The LGM climate model suggests that the Sudanian savannah, the main habitat of P. biglobosa, existed throughout glacial periods but the original area of the species during the LGM was restricted to suitable habitats along a narrow belt across West Africa and to potential refugia in CA (Figure 6). During the postglacial period, the different populations likely experienced an increase in their range due to an expansion of suitable habitat. This is in line with our ABC simulations showing that an expansion of the gene pool has the highest posterior probability (Supplemental Material 2—ABC). The species is adapted to savannah conditions and might have moved southward, toward the Equator, accompanying the retreat of Guineo-Congolian vegetation in drier periods, and then again moved northwards during wetter periods. Based on a generally accepted hypothesis regarding Pleistocene vegetation changes in Africa, we would expect a wider distribution of savannah species during glacial periods, but this case is not supported by our niche modeling approach, which suggests, on the contrary, a narrower distribution of P. biglobosa’s range during the glacial maxima, without a trace of latitudinal range shift (Figure 6). This discrepancy highlights gaps in current understanding of the dynamics in sub-Saharan tree species range shifts during the Pleistocene.

The available information supports the hypothesis that the range of the savannah biome extended as a continuous band from Western to Eastern Africa during the LGM and was characterized by features limiting migration. Lake Chad expanded to more than 350000 square kilometres during the Holocene, from 11000 to 5000 years ago (Schuster et al. 2005). Some authors hypothesized that it may have represented a large geographical barrier, isolating western and eastern African populations of baobab (A. digitata) (Leong Pock Tsy et al. 2009) and gum Arabic tree (A. senegal) (Odee et al. 2012). However, the expansion of Lake Chad occurred over a relatively short period and might not have been sufficient to cause strong genetic differentiation.

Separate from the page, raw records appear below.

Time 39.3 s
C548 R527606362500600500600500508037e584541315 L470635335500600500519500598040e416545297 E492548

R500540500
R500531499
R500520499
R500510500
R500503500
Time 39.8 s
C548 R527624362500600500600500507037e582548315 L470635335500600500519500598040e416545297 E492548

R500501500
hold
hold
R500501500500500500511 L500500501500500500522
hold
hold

It is more likely that the Adamawa Plateau, with an average elevation of 1000 m above sea level (the highest peak is 2650 m), represented a significant genetic barrier for P. biglobosa. Allal et al. (2011) have already suggested that these highlands, which form a barrier in Cameroon between the forested south and the northern savannah, may have contributed to the speciation of the shea tree (V. paradoxa) into 2 subspecies, paradoxa in the west and nilotica in the east. On the other end of West Africa, the Guinea Highlands could have represented a significant barrier and may have affected the gene pool of P. biglobosa, whose tree density is known to decline at elevations above 1000 m (Hall et al. 1997). These highlands extend from the southern Fouta Djallon highlands through South-Eastern Guinea, Northern Sierra Leone, Liberia, and North-Western Ivory Coast, with an altitude between 300 and 500 m (the highest peak is 1945 m). Our results (Figure 2) point to the Guinea Highlands as a potentially more significant genetic barrier than the Adamawa Plateau.

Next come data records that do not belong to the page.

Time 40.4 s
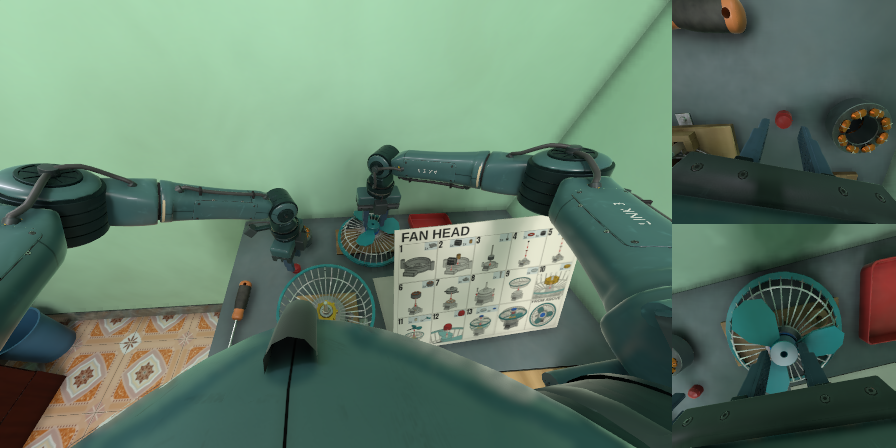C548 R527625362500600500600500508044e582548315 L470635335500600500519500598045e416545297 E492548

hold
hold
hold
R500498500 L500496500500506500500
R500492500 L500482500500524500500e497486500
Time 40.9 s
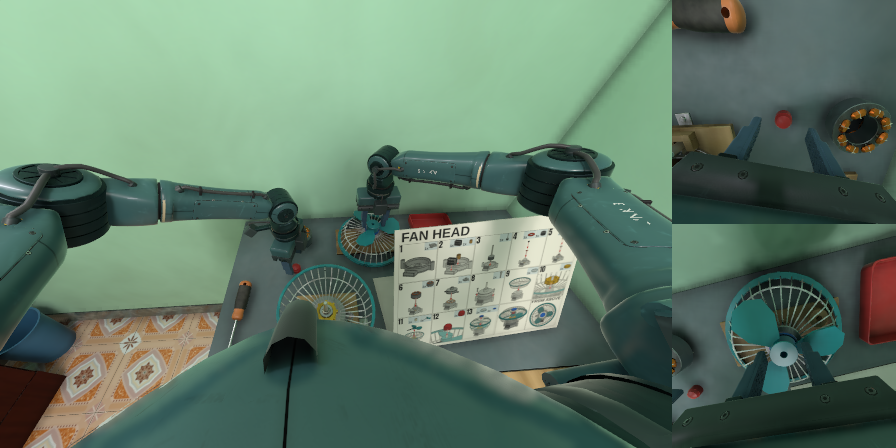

The Guinea highlands are a source of some of West Africa’s largest rivers, including Niger, Gambia, and Senegal rivers. Evidence that rivers may function as barriers for gene dispersal in plant species is limited (Cazé et al. 2016; Nazareno et al. 2017) and we do not expect they acted as a genetic barrier for P. biglobosa. On the contrary, big African rivers represent an important transport system and, consequently, they may have contributed to human-induced gene flow in plants. Our data do not allow verification of this hypothesis.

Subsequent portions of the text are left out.